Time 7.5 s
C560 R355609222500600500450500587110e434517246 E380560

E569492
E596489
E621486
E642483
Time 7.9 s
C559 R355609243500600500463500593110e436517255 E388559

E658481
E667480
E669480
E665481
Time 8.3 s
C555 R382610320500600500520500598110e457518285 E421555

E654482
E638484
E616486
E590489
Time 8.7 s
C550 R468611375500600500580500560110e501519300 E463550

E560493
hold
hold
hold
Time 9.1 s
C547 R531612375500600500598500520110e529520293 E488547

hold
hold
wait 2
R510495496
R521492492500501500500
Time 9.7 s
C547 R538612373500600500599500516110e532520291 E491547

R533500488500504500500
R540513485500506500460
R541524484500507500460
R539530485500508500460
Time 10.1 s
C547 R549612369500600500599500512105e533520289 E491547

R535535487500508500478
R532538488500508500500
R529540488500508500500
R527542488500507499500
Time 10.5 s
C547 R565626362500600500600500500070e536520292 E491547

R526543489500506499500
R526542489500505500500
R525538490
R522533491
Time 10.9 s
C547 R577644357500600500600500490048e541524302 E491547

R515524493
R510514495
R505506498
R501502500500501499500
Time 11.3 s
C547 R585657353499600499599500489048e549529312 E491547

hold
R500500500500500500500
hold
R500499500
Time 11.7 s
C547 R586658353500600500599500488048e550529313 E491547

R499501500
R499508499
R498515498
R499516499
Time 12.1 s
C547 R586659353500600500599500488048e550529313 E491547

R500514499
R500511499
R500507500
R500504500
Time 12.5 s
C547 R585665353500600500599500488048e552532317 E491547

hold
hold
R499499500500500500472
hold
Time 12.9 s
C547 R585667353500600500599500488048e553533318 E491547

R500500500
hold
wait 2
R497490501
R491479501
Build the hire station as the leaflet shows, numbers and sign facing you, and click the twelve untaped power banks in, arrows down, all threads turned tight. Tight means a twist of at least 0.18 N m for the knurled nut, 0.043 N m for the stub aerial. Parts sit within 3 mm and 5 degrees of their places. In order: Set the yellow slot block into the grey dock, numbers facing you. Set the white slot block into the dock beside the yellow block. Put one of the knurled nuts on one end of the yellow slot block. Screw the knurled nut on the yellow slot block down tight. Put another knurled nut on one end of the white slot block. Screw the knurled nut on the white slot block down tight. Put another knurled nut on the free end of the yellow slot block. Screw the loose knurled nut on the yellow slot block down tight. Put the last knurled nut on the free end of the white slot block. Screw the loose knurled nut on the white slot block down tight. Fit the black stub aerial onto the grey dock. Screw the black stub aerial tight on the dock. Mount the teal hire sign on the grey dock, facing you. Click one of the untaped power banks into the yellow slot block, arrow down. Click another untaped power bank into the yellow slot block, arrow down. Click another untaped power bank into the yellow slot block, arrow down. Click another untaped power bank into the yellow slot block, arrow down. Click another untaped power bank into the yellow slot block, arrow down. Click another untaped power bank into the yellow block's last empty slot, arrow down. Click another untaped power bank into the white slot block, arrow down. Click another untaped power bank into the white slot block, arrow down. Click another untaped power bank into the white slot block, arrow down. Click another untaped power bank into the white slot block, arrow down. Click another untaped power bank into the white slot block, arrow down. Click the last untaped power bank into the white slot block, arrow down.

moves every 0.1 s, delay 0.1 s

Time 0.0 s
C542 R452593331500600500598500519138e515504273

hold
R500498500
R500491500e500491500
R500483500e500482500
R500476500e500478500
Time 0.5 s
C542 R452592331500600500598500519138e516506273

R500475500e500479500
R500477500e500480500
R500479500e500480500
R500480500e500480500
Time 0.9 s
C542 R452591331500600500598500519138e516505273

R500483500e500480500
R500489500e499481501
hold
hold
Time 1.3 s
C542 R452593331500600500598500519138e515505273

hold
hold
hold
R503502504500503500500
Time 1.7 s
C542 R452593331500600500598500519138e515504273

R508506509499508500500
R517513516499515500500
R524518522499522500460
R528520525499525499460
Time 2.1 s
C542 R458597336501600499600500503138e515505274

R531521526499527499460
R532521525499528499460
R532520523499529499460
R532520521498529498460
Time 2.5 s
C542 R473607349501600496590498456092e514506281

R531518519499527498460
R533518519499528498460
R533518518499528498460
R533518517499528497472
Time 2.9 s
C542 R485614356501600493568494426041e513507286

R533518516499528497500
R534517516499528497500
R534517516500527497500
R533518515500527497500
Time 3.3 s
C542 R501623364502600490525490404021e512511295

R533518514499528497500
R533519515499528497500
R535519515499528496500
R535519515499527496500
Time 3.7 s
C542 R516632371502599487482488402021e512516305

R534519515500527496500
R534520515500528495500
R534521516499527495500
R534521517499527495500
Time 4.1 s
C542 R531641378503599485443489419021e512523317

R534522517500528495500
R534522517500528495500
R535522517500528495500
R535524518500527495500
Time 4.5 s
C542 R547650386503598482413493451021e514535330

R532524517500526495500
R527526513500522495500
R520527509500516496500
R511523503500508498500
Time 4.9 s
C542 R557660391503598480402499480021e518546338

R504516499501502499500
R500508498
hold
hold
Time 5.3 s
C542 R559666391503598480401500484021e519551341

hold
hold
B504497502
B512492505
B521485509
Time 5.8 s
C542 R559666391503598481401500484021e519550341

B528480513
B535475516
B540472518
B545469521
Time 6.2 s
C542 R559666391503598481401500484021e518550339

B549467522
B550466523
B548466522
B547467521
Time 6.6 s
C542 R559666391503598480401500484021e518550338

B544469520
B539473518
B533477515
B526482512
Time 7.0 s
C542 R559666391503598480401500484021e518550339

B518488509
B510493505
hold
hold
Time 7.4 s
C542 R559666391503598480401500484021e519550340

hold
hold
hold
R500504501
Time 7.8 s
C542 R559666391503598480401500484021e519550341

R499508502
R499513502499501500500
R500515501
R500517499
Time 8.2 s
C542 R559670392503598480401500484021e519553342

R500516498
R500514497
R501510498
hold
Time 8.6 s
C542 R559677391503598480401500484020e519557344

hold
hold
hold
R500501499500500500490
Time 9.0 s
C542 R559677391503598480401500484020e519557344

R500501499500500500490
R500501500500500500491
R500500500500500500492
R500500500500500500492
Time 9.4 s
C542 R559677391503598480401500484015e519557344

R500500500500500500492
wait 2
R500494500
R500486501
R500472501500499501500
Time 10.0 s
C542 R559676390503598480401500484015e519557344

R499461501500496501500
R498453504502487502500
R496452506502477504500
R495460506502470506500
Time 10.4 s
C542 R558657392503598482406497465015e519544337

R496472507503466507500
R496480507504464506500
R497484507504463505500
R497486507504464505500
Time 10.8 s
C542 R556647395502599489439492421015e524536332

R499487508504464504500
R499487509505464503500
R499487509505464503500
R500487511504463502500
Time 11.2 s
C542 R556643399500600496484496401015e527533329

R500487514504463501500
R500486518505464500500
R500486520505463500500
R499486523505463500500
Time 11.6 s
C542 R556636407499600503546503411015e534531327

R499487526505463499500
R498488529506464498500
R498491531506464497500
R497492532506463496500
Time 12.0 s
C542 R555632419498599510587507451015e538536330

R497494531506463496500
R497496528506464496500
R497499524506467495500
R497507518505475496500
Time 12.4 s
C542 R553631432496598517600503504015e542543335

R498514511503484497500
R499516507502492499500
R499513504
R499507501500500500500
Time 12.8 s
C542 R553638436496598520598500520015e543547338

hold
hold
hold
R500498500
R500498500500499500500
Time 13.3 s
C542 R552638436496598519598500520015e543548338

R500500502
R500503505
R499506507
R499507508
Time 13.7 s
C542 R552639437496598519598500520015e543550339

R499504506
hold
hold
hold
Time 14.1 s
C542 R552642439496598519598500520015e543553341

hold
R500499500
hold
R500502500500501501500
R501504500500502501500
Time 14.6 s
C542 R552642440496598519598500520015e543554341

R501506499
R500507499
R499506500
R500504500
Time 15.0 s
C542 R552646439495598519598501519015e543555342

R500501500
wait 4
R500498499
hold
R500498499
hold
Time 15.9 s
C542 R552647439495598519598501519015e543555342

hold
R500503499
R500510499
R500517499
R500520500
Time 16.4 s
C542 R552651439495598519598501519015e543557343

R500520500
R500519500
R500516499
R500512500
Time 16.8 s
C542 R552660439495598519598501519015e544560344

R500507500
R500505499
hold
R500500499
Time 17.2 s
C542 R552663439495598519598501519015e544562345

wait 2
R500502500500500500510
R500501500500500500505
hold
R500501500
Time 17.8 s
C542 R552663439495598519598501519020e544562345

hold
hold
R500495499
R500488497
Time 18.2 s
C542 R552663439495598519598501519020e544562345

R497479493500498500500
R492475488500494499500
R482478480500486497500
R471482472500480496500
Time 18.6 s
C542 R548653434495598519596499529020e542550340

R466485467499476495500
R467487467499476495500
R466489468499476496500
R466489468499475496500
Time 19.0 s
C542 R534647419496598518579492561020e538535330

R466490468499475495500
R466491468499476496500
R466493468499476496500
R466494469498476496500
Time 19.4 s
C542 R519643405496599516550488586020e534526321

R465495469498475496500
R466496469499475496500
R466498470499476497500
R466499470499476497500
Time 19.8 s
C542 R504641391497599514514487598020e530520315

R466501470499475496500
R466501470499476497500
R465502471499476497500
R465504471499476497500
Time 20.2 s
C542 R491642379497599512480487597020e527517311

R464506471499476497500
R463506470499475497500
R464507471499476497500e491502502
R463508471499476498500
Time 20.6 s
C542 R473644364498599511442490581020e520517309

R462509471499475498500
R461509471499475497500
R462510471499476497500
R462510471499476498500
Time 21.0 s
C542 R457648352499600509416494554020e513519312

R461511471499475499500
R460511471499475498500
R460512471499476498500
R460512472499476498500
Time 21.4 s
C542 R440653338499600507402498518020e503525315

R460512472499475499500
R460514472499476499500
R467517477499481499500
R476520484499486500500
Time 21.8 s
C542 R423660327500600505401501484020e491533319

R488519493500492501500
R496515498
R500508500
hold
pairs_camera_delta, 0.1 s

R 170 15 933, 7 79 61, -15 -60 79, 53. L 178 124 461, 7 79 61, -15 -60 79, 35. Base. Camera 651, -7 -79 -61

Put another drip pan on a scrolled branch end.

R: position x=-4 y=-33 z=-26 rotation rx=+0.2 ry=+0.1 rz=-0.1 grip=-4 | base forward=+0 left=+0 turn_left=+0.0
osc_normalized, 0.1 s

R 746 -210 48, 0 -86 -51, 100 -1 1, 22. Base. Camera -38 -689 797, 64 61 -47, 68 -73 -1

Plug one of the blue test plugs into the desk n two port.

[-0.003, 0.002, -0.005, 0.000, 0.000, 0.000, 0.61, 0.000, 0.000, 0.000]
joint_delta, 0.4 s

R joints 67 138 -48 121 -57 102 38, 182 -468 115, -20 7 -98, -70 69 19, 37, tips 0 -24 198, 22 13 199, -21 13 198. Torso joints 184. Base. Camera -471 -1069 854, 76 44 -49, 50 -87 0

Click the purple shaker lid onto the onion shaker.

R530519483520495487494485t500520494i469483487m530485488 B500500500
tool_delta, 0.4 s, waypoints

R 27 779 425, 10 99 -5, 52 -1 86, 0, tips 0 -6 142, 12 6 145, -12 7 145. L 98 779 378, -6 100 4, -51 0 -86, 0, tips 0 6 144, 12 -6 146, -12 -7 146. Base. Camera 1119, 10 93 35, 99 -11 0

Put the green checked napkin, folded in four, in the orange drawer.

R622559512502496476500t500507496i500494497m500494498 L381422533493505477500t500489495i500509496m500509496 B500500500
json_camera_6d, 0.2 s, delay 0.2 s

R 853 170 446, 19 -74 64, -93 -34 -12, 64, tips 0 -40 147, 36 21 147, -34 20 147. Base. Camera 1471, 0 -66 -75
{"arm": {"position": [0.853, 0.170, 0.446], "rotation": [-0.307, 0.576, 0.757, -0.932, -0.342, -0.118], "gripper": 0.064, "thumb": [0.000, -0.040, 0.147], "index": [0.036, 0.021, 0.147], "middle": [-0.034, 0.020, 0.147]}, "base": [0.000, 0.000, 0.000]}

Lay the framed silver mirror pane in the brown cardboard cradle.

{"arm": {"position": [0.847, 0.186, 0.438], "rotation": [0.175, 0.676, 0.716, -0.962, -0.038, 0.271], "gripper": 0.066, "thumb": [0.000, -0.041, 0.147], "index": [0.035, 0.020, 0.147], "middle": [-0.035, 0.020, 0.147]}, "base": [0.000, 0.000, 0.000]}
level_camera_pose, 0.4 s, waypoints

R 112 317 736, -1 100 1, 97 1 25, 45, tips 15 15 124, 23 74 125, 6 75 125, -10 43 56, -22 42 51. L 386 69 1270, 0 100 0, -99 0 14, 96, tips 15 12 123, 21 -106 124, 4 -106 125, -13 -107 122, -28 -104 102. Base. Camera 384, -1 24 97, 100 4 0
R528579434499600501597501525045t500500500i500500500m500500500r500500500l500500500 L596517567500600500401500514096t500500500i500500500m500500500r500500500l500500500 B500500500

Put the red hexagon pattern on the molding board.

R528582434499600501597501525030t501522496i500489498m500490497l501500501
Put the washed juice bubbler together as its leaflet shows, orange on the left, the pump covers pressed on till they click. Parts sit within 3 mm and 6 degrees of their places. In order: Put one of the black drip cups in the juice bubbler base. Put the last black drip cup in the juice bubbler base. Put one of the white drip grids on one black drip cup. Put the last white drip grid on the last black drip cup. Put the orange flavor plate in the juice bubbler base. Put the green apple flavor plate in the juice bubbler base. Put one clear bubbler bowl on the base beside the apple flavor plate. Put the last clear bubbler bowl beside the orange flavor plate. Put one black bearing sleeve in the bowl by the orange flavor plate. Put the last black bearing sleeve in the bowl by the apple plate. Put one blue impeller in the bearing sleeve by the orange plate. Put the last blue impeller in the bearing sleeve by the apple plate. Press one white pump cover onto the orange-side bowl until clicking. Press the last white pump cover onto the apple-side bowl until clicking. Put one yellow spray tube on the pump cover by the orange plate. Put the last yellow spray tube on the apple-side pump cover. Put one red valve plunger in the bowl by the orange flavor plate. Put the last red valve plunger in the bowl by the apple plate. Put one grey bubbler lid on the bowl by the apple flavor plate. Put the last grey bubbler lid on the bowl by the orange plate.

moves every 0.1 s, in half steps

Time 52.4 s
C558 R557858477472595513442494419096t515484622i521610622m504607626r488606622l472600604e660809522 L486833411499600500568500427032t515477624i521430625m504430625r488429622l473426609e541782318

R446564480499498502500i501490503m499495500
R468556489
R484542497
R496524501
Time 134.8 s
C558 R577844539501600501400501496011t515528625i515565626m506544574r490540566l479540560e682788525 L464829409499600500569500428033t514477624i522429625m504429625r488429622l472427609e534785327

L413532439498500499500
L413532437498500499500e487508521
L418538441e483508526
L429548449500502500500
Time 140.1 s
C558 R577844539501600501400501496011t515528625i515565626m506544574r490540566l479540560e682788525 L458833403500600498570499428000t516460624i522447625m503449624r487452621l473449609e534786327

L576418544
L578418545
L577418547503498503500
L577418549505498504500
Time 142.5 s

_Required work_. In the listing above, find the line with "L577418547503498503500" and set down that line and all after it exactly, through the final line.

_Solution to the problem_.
L577418547503498503500
L577418549505498504500
Time 142.5 s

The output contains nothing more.